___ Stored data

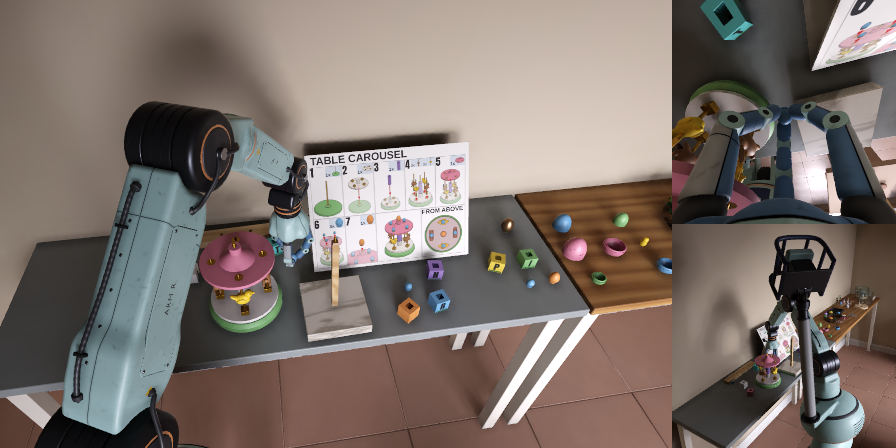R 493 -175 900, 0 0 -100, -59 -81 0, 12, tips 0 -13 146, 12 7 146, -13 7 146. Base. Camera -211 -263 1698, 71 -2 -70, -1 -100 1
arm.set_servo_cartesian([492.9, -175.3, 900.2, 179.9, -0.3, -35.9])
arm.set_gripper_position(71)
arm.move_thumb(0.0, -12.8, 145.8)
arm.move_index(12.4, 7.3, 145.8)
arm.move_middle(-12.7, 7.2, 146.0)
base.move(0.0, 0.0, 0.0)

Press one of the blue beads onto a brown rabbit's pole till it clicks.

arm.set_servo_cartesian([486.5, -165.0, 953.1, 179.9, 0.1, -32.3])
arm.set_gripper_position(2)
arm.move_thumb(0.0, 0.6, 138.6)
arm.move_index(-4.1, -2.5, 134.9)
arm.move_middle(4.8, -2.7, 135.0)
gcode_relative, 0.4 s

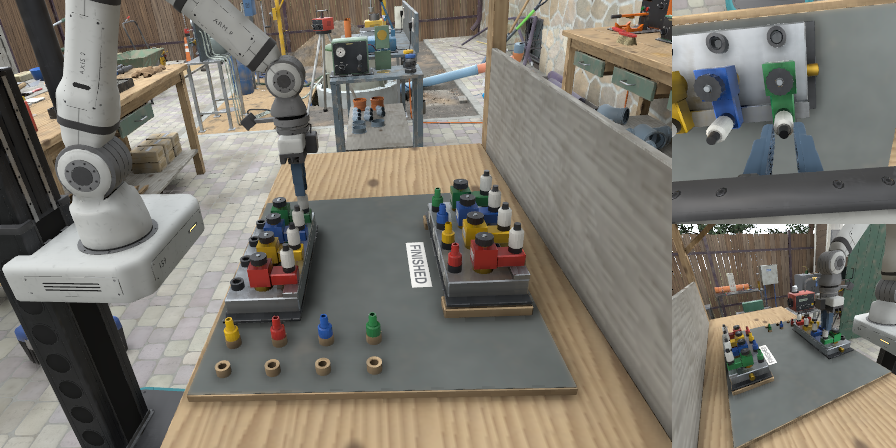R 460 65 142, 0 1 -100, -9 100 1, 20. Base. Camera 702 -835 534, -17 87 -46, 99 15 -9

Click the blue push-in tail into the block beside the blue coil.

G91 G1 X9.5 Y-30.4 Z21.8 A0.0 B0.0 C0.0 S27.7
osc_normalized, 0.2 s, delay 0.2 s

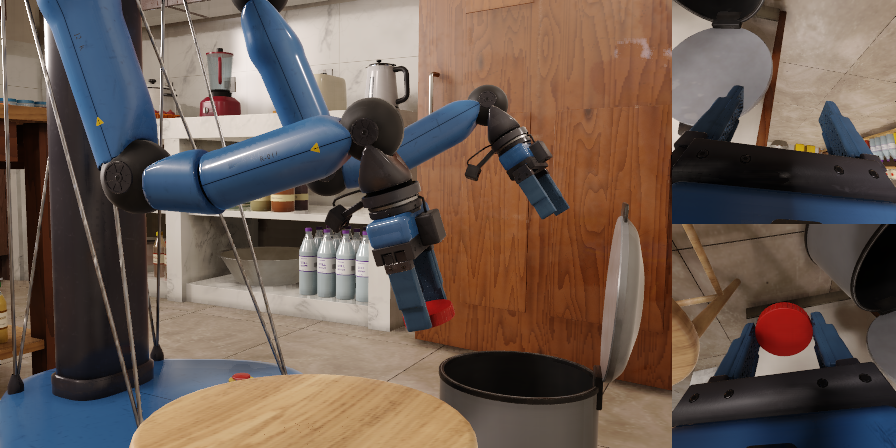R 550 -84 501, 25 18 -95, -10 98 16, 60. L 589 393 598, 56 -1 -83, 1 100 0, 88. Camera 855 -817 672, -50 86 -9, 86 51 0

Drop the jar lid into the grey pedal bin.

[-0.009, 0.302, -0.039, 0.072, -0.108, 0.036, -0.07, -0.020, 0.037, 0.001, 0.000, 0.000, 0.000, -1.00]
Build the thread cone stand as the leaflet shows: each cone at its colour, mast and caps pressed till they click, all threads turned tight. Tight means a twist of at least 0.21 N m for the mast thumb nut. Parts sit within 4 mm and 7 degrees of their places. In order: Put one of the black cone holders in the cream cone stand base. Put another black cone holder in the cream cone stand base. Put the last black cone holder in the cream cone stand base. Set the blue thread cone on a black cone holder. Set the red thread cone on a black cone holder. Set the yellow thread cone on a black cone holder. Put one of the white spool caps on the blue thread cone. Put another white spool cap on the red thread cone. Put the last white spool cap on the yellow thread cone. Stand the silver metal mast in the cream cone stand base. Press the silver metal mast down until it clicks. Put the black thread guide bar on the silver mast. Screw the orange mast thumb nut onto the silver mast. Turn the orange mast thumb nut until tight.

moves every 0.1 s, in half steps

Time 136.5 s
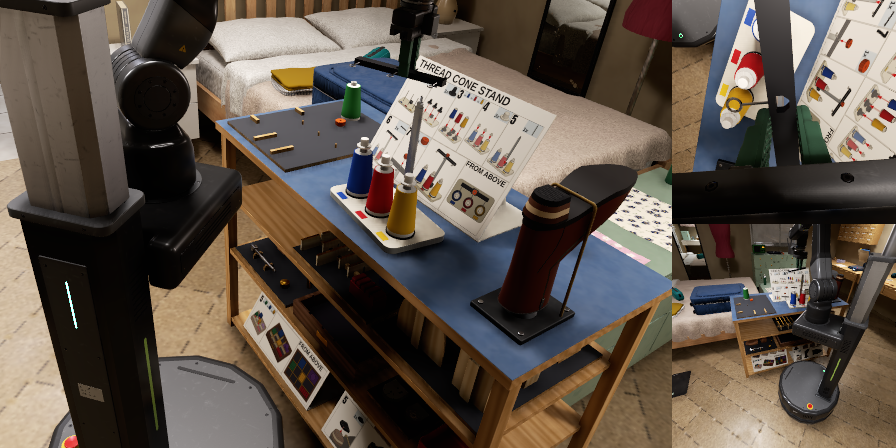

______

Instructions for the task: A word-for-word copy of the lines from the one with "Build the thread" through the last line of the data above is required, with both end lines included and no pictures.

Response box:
Build the thread cone stand as the leaflet shows: each cone at its colour, mast and caps pressed till they click, all threads turned tight. Tight means a twist of at least 0.21 N m for the mast thumb nut. Parts sit within 4 mm and 7 degrees of their places. In order: Put one of the black cone holders in the cream cone stand base. Put another black cone holder in the cream cone stand base. Put the last black cone holder in the cream cone stand base. Set the blue thread cone on a black cone holder. Set the red thread cone on a black cone holder. Set the yellow thread cone on a black cone holder. Put one of the white spool caps on the blue thread cone. Put another white spool cap on the red thread cone. Put the last white spool cap on the yellow thread cone. Stand the silver metal mast in the cream cone stand base. Press the silver metal mast down until it clicks. Put the black thread guide bar on the silver mast. Screw the orange mast thumb nut onto the silver mast. Turn the orange mast thumb nut until tight.

moves every 0.1 s, in half steps

Time 136.5 s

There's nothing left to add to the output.